В ту же минуту, чуть прихрамывая, подбежал с гармонью Юрка Михайлов в папахе и оба загремели:

По горам Карпа-а-а-атским метелица вьё-ё-ётся,
Сильные моро-о-озы зимою трещать…

Баскаков сглотил стопку самогонки, закусил сжавшимся огурчиком. Поставили аккумулятор, он продул двигатель. И теперь жарил свечи. Надо было попасть в гнёзда, в резьбу, вставить в ключ, и он еле терпел пальцами, держа раскалённую свечу, и через неё грелось всё тело, и пятки благодарно оживали. Это было обратно тому, как втекал холод в дом через заиндевелые дверные болты. Машина со второго раза, сотрясясь, завелась.

— Пускай греется! — победно вскрикнул Баскаков, и все рванули в дом, где в него вкатили целую череду стопарей, которые, накопись, лезли без очереди и будто ревнуя друг друга.

Запели. Казачина, которого все звали Добры печкой, время от времени взрыкивал: «Четвертя надо брать спокойней!» Баскаков глянул на часы:

— Мужики, мне домой надо!

— Братка, мы отвезём.

— Никово не повезём! — сказал Михайлов. — Пойдём по селу как положено! С гармошкой.

Костя предусмотрительно остался. По приближающимся звукам и истошному лаю Лена всё поняла.

Колыванским ямщикам он руку жал,
А на площади его уж унтер ждал…

Добрынечка так и ввалился с подносом и рушником. На подносе стайно взгромыхнули стопки:

— Мир вашему дому. Как ночевала, хозяйка?

— Слава Богу, — холодно отозвалась Лена. — Игорь, я не поняла.

— Лен, завели, причём со второго раза! — восторженно воскликнул Баскаков. — Собери нам чо-нибудь похряпать.

— Ты не забыл, куда нам завтра? — И добавила с прохладным недоумением: — Ну, проходите…

Ленино недовольство угрожало победной волне, и он сказал увесисто:

— Собери на стол, не видишь, люди пришли.

— Игорь, ты на себя смотрел?

Добрынечка выдвинулся, защищая Баскакова:

— Не смей, юница, преко… глаголить мужу… э-э-э… во мраз и хлад воздувшего вторую жись стальному онагру, что, сложив копыта, возлёг, обессилев… Огромное извините! — с недоумением сказал он упавшей вешалке. — Мужу! — строго подняв палец, сочно повторил Добрынечка, видимо, наслаждаясь тем, что слово «муж» работало и в прямом, и одновременно в высоком смысле. По-самолётному посадив поднос на стол и разбрызгивая самогон, он наполнил стопки: — Елена! Сию чару подними с нами во знак го-сте-при-им-ства. Ибо скудорадушие есть тяжкий грех, подобный волку, грызущему душу, и да будет он звероуловлен в самом корне адамовом и завулоновом!

Вздымаясь, и пыша, отекая с заиндевелых усов, становясь всё более красноречивым и сложносочиненным, он сказал громогласно и уважительно:

— Не будем глядеть на сей стол, яко овн на новоизлаженные воротья! За этот дом, стоящий на взлора… на взороласкающем взлобье! Да посетит его лихва и минует лихо. За тебя, жена! — обратился он к Лене. — Будь глазоприглядна, лобзообильна и плодовита, ибо придёт время, и сыновья твои, взлобзя… взрастя в гобзях… — Он тяжко замер, тряхнул главой и громко продекламировал: — Взрастя в лесах и кущах, гобзящих дичью, добудут еленя и вепря и сокрушат кедры, а мы распрострём… тучные телеса свои как… э-э-э, — прорычал он с досадой, — как насаждения масличные окрест трапезы твоея!

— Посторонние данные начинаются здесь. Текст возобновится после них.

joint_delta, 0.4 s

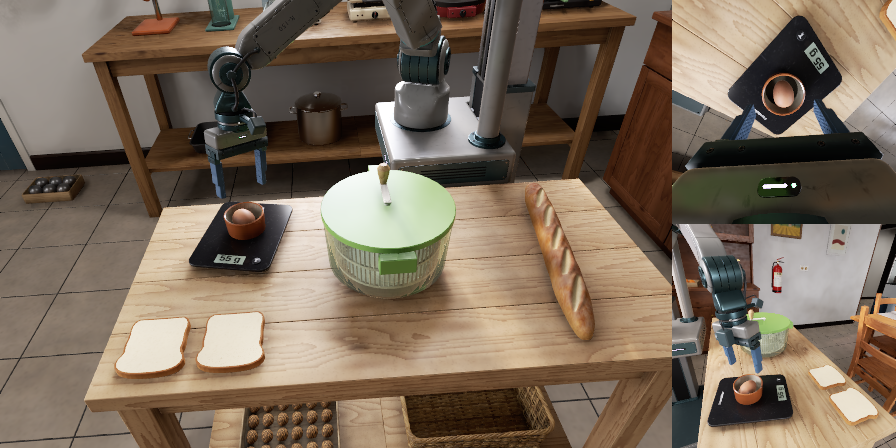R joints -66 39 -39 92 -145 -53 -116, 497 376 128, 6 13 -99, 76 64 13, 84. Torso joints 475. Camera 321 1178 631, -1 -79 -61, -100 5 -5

— Вешалку вы уже сокрушили… Так что кедрами не обойдётся… — проворчала Лена.

— И словеса твои нам же в притчу! Сей самогон настоен на кедровой шишке, младой и мягкой, аки ананас. Снятой с самой верхушки и рассечённой начетверо шашкой…

— Так! — сказал хозяйски Баскаков. — Где… хлеб у нас?

Он сильно отяжелел и казался подбитее мужиков…

— Там же, где тестомес! — отрезала Лена и, бумкнув на стол тарелки с капустой и солёными помидорами, вышла в соседнюю комнату.

— Что за тестомес?! — живейше поинтересовался Добрынечка.

Лена всё слышала и тут же открыла дверь, словно сидела в скраде:

— Да это не к вам претензия! Тут год назад тестомес потеряли, а хозяин новую хлебопечку до сих пор покупает. А я в магазин не сходила. Сильно холодно. Извините, — и снова ушла в скрадок.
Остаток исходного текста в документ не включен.